Note the small shift necessary to surround the problem with the same structure of a table of outcomes (pictured below). I am assuming that most teachers of mathematics could construct numerous additional sub-questions of the same variety. The question grows in size, but remains one that requires simple counting.
|The products of two dice neatly organized into a table.|
I believe these types of questions are a direct result of math teaching’s infatuation with tidiness, especially within the content domain of probability. This is unfortunate, because probability offers accessible forays into imagination and allows intuition to play the dual, contradictory role of guiding light and devil’s advocate. In other words, posing an elegant probability problem leaves the solver balancing their wonder (driven by the question, “what if?”) with their rationality (driven by the assertion of, “that can’t be!”)
In an effort to make this domain of two-dice probability distribution problems more interesting, I flipped* them.
It should be noted that opening up a problem to divergent and emergent action does not de-value the elegant organizations afforded to mathematics. Many think that rich, open tasks are just a rejection of neat and orderly work. However, open tasks signal a rejection of the notion that interaction with a problem should be neat and orderly, and, by extension, that learning mathematics is the process of achieving lockstep with an ideal way of acting. The learning of mathematics is a holistic, messy, and convoluted experience filled with triumphs, dead ends, and ways of representing action. In order to harness these movements, the problems need to allow space for them. The structure of the table of outcomes may well emerge as useful to students working on this problem. In fact, as you will see below, it was eventually encouraged, but not legislated.

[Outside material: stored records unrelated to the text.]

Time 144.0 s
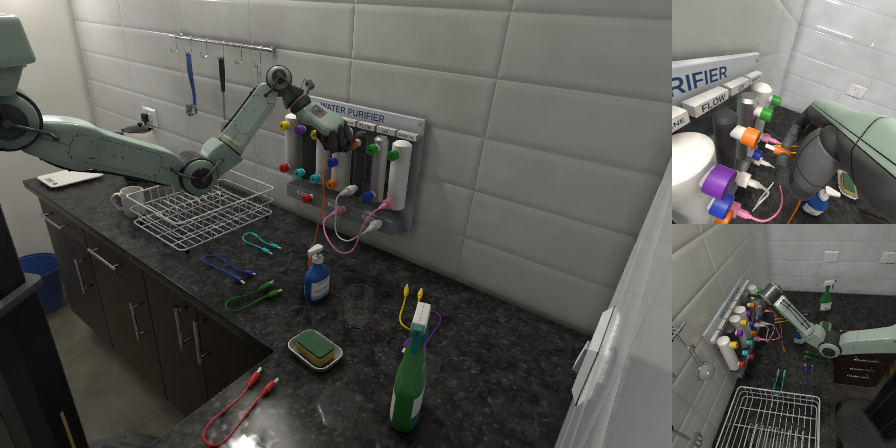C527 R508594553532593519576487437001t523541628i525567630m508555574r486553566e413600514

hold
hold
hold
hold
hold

As a frame of reference for the students, I offer them the following image of 100 products from two standard dice.
The problem posed is intentionally vague. I want students to develop the culture of precision, and demand that the problems I present meet the same requirements. I expect students to ask a myriad of important clarifying questions:
- Are both dice identical?
- Can a number appear on a die more than once?
- How many faces are on each die?
- Can the faces have fractions or decimals?
In this case, I refine my parameters to two dice, each with six sides. The dice do not have to be identical, and all faces from both dice feature whole numbers. A number can appear more than once on a single die, and that will be reflected in how many times certain products are created.
Part way through their action with the problem, I provide them with two handouts. This helps them structure their work (if necessary), and provides them an artefact to hand in to me when the time comes.
The first is a sheet with a completed table of products from two normal dice (similar to the first image in this post) and the corresponding nets of the dice that would create the distribution. (download .pdf here). The second is an identical sheet with the table and dice nets left blank for them to work with when creating the dice that resulted in this new distribution. (download .pdf here).
I give each group a single copy of each handout (to eventually hand in) and have them do the majority of their work on a shared whiteboard space. I find the communal (and non-permanent) workspace to encourage a greater density of neighbour interactions.
Anticipated student action:
I’ve chosen to organize anticipations of student action around possible questions that 1) groups may pose during the course of action or 2) teachers may pose to trigger student action or perturb student reasoning.
(1) Will all possible combinations of rolls occur in the 100 trials?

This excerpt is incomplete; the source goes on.